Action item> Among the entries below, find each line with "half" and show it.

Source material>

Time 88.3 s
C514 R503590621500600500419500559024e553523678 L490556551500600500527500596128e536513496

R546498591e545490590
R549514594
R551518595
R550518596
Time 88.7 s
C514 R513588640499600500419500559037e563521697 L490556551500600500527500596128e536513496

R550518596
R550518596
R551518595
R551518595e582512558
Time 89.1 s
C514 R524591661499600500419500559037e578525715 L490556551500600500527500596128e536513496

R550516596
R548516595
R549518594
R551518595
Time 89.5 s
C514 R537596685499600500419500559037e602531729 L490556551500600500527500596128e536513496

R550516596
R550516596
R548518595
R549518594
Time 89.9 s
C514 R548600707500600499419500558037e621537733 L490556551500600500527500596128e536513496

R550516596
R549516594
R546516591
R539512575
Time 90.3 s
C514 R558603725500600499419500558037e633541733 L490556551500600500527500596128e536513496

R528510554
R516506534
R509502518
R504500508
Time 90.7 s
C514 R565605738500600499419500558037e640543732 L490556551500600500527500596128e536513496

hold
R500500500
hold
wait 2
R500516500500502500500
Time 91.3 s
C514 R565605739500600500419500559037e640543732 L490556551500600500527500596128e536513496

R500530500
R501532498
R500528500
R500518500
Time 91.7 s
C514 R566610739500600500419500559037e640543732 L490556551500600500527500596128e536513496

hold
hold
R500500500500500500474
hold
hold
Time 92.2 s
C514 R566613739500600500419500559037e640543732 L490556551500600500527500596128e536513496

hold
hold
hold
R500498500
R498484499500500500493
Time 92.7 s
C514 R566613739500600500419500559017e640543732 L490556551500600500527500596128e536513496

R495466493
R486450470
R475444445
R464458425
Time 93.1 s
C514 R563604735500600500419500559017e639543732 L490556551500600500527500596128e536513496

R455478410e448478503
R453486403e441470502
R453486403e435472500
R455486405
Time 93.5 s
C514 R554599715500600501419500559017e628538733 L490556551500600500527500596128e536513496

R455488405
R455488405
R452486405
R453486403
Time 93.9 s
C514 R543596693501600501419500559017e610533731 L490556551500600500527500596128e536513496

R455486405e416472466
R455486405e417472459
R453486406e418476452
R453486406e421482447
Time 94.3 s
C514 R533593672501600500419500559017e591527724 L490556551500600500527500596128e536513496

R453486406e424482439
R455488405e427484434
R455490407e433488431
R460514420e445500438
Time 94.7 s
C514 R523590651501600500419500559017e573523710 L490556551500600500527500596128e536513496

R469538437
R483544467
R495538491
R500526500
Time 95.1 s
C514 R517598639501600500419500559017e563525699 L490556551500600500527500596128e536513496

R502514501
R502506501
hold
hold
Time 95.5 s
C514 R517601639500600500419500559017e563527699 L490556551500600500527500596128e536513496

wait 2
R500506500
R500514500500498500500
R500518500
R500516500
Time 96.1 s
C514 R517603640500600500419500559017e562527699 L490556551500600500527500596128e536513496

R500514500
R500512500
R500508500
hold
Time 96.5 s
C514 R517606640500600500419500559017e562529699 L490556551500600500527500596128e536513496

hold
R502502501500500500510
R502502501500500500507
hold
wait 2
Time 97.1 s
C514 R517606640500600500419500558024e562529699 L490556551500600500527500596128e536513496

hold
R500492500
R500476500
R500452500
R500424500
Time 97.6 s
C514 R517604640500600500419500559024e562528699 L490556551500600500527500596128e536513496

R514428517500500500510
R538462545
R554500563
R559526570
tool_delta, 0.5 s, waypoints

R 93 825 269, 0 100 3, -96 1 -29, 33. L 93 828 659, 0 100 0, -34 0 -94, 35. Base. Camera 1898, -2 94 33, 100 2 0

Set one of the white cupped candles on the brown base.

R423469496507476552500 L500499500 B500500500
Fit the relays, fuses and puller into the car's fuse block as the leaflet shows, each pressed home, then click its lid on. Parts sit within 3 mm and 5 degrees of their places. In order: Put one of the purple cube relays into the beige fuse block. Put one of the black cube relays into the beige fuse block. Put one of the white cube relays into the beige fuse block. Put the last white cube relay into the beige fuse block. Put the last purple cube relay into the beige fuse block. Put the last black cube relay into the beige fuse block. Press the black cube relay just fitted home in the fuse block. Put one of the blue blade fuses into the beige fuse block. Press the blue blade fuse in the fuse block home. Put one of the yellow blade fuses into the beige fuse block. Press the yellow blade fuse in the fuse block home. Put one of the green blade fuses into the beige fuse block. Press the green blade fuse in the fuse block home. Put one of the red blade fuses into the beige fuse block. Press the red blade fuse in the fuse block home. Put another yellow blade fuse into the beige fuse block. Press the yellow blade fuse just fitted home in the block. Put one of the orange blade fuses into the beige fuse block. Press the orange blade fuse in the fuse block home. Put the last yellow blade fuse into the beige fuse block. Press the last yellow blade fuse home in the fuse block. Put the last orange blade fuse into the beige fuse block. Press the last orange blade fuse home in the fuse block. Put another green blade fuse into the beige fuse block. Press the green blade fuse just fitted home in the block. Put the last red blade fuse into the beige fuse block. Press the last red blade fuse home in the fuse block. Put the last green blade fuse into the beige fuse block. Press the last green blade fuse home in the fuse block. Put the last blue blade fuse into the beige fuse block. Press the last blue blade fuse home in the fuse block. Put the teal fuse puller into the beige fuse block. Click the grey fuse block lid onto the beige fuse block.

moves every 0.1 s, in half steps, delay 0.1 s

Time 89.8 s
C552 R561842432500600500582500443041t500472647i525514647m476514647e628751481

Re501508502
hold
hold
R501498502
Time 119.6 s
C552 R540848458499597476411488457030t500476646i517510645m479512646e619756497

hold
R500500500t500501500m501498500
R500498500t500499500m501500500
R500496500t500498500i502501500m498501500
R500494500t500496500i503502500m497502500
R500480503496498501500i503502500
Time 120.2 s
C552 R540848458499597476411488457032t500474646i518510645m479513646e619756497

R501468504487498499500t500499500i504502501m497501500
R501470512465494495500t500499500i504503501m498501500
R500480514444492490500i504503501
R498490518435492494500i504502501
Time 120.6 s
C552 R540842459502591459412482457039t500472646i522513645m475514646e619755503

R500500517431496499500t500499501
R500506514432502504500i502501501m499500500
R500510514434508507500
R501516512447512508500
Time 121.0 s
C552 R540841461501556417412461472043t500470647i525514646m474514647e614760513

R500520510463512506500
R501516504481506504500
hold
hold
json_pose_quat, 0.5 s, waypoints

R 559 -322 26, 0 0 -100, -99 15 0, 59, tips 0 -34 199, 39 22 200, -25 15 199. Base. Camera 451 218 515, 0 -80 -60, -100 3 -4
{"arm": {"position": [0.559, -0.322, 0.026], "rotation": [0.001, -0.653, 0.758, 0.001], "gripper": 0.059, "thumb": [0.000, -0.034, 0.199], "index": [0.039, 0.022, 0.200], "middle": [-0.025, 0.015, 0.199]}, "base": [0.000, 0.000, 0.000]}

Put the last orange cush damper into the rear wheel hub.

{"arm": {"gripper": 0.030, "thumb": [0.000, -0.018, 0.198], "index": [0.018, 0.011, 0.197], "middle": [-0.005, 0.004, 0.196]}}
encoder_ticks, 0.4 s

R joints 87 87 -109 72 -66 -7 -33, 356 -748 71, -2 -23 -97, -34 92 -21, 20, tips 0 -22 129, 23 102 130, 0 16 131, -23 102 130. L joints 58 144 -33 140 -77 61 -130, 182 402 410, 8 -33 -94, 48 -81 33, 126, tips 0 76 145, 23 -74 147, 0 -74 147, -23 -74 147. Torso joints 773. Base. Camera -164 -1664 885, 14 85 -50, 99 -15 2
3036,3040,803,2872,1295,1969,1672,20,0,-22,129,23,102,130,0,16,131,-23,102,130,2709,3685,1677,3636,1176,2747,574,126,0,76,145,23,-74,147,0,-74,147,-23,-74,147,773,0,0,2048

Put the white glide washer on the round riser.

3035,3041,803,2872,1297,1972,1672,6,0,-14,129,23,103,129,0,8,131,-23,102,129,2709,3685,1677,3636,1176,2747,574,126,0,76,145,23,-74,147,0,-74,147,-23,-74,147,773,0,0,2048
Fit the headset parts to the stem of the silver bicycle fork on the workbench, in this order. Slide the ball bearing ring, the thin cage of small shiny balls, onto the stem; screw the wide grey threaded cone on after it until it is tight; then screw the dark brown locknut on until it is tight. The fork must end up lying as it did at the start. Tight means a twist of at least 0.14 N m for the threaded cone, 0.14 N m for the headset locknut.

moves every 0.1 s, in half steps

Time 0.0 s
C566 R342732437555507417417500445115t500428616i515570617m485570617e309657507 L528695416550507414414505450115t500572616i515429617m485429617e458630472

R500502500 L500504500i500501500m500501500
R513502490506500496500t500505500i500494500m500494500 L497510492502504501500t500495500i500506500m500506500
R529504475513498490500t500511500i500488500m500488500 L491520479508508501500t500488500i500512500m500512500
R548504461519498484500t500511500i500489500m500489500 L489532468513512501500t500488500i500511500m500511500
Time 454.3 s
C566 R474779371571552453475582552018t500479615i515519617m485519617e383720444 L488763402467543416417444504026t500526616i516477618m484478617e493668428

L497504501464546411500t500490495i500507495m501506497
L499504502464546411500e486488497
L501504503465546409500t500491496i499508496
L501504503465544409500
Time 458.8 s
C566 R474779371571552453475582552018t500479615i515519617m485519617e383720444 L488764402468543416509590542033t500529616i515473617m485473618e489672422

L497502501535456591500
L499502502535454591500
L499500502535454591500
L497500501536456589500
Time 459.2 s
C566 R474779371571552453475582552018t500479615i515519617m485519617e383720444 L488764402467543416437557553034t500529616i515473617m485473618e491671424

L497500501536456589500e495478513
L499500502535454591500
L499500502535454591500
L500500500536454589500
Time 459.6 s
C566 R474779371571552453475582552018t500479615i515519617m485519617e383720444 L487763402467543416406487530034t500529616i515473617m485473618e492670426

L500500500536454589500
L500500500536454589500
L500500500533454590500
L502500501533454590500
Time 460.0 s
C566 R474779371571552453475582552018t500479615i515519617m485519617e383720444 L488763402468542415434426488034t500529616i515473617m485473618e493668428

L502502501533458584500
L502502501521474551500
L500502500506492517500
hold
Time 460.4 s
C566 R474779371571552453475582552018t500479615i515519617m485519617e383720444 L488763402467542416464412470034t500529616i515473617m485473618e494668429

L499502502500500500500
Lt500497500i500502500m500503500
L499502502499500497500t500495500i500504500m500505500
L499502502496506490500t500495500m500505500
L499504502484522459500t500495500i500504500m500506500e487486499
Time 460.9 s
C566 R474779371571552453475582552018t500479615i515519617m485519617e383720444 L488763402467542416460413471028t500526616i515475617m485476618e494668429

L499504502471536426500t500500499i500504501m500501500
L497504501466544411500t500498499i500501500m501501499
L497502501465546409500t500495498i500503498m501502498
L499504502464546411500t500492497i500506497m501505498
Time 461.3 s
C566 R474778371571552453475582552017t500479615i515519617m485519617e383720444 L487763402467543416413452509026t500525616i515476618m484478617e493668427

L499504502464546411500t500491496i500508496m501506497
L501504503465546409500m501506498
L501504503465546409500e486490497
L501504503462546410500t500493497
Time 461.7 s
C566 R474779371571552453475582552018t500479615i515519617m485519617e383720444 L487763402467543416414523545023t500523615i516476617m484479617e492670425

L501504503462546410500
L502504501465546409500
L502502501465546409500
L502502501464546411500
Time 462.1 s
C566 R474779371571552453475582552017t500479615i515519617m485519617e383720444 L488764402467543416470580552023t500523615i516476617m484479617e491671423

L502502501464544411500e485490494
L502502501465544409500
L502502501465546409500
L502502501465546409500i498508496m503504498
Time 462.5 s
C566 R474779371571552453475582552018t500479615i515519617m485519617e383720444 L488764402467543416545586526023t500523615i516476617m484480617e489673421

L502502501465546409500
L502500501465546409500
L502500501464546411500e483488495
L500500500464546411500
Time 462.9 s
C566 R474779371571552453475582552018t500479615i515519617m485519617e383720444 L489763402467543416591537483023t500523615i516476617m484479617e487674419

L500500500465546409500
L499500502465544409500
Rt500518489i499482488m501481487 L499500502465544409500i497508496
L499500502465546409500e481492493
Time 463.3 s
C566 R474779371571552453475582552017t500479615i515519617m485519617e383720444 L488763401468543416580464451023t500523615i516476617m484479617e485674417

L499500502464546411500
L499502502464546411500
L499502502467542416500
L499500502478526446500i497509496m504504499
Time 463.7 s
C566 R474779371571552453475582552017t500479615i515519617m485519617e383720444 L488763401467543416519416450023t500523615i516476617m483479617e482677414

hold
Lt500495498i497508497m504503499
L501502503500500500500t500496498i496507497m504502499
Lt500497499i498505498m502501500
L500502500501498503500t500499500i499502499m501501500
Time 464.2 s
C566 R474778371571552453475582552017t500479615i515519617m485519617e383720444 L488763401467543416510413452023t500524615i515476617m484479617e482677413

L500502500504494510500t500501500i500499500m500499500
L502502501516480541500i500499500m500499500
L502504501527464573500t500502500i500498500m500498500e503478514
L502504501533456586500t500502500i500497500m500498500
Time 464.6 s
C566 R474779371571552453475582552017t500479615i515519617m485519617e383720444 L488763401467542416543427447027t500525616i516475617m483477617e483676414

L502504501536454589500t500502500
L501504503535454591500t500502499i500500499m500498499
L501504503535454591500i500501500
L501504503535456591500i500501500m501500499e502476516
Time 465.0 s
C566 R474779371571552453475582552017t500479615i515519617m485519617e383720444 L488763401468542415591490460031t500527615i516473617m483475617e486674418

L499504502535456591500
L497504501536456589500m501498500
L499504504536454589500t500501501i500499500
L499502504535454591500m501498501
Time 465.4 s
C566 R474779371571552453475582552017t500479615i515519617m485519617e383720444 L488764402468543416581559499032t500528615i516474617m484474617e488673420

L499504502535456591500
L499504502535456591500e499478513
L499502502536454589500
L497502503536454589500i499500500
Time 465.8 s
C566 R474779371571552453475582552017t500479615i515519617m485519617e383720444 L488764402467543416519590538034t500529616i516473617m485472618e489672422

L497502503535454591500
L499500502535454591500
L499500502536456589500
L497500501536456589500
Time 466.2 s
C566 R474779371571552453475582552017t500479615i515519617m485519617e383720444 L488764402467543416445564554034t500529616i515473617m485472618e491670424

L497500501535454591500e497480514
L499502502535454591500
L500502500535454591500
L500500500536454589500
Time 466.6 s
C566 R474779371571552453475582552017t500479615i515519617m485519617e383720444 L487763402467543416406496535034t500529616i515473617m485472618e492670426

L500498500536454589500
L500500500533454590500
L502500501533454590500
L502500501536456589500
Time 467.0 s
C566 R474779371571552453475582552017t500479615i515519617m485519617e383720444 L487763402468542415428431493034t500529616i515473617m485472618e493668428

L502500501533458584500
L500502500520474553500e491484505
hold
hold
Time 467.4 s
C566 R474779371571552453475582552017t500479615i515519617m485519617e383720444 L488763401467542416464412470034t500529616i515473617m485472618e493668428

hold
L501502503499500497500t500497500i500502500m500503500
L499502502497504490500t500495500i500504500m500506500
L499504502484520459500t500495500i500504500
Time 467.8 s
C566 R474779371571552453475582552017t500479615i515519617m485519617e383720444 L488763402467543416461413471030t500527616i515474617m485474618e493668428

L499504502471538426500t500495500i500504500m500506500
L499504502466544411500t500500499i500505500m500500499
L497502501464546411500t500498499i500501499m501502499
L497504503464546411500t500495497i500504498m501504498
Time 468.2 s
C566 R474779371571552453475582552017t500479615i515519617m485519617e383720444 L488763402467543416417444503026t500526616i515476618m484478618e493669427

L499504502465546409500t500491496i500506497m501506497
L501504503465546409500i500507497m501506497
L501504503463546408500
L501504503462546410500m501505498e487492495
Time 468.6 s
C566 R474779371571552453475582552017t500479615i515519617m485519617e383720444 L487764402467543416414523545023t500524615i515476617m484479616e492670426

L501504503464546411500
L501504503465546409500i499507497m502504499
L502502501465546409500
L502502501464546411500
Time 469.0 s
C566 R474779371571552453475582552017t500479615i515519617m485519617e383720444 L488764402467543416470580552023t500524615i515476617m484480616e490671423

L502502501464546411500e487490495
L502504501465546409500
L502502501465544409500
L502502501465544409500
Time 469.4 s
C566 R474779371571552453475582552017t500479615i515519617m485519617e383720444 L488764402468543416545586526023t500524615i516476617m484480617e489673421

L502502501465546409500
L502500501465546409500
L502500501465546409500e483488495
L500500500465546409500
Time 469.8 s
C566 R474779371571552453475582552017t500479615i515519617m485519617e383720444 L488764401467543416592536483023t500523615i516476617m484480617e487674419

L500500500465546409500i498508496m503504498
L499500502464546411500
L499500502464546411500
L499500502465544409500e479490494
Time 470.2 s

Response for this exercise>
moves every 0.1 s, in half steps, delay 0.1 s
moves every 0.1 s, in half steps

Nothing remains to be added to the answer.